- Coordinates: 28°02′38″S 148°34′01″E﻿ / ﻿28.0438°S 148.567°E
- Carries: Motor vehicles, Pedestrians
- Crosses: Balonne River
- Locale: St George, Queensland, Australia

Characteristics
- Design: Beam bridge
- Material: Concrete

History
- Construction end: 1953

Location

= Andrew Nixon Bridge =

The Andrew Nixon Bridge is a road bridge over the Balonne River in St George, Queensland, Australia.
The bridge, which is part of the Balonne Highway, is the only river crossing in the area.

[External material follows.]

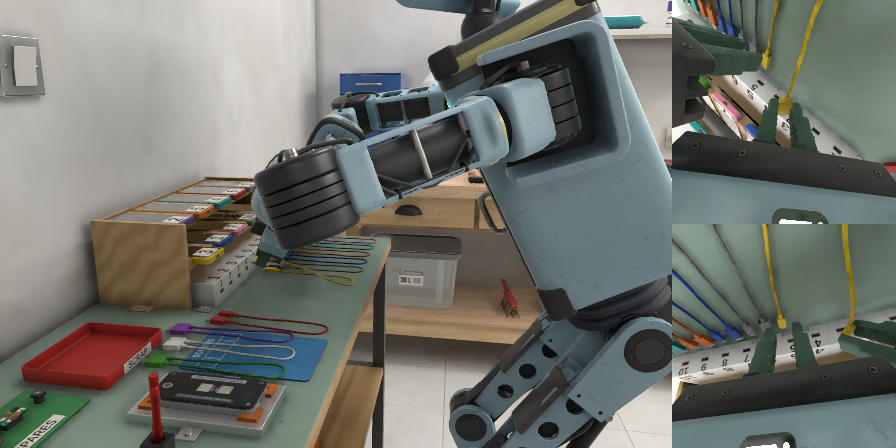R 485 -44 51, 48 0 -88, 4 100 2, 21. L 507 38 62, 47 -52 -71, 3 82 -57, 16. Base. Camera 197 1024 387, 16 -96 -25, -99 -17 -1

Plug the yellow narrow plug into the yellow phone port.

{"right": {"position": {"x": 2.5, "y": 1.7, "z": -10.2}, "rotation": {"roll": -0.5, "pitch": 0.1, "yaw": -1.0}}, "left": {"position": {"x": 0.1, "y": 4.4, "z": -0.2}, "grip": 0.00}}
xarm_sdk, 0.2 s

The bridge is sometimes covered in floodwaters, most recently during the March 2010 Queensland floods and again during the January 2011 floods. The bridge is first covered by flood waters at a height of 10.7 metres, referring to the St George flood gauge.

The bridge is located adjacent to the natural river crossing point St George's Bridge, which was named by Thomas Mitchell after being discovered on St George's Day in 1846.

The bridge is named after Andrew Nixon who was contracted in 1890 by the Queensland government to build a timber bridge across the Balonne River at St George's Bridge. This was completed in 1892 and later replaced by the current Andrew Nixon bridge and Jack Taylor Weir in 1953.